S’enfonçant d’abord dans une large vallée,
elle offre le spectaculaire panorama du Haut Causasse et ses sommets enneigés à
plus de 5000 m. Au creux de la vallée, le lit de galets d’un puissant torrent, millions
de tonnes de roche arrachés à la montagne.
Puis la route en assez mauvais état
commence à s’élever franchement avec ses virages en épingle donnant sur de vertigineux
à-pics. Nous montons encore. Quelques camions à la peine crachent leur fumée
noire comme de locomotives. Beaucoup viennent d’Arménie, croisant les Russes et
les Georgiens qui redescendent. Un Iranien également.

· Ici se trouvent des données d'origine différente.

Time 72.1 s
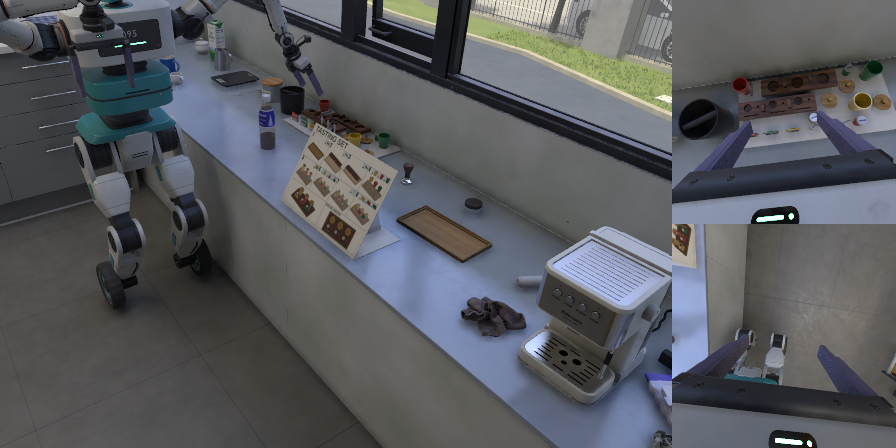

Vers 2000 m le paysage devient
grandiose, spectaculaire vue panoramique sur les sommets immaculés.
On continue de grimper prudemment en
profitant de chaque seconde et de chaque mètre de cette route légende. Par
certain aspect elle fait penser à la vielle route du Tiz-in-test sur les pentes
du mont Toubkal dans l’Atlas. Sauf qu’ici les camions sont des 35t
internationaux se croisant au millimètre sur un étroit routin, alors que là-bas
ce ne sont que les petits fourgons du coin.
Au-dessus de 2000 m ma vénérable moto
de 1988 s’essouffle un peu. Mais elle grimpe toujours.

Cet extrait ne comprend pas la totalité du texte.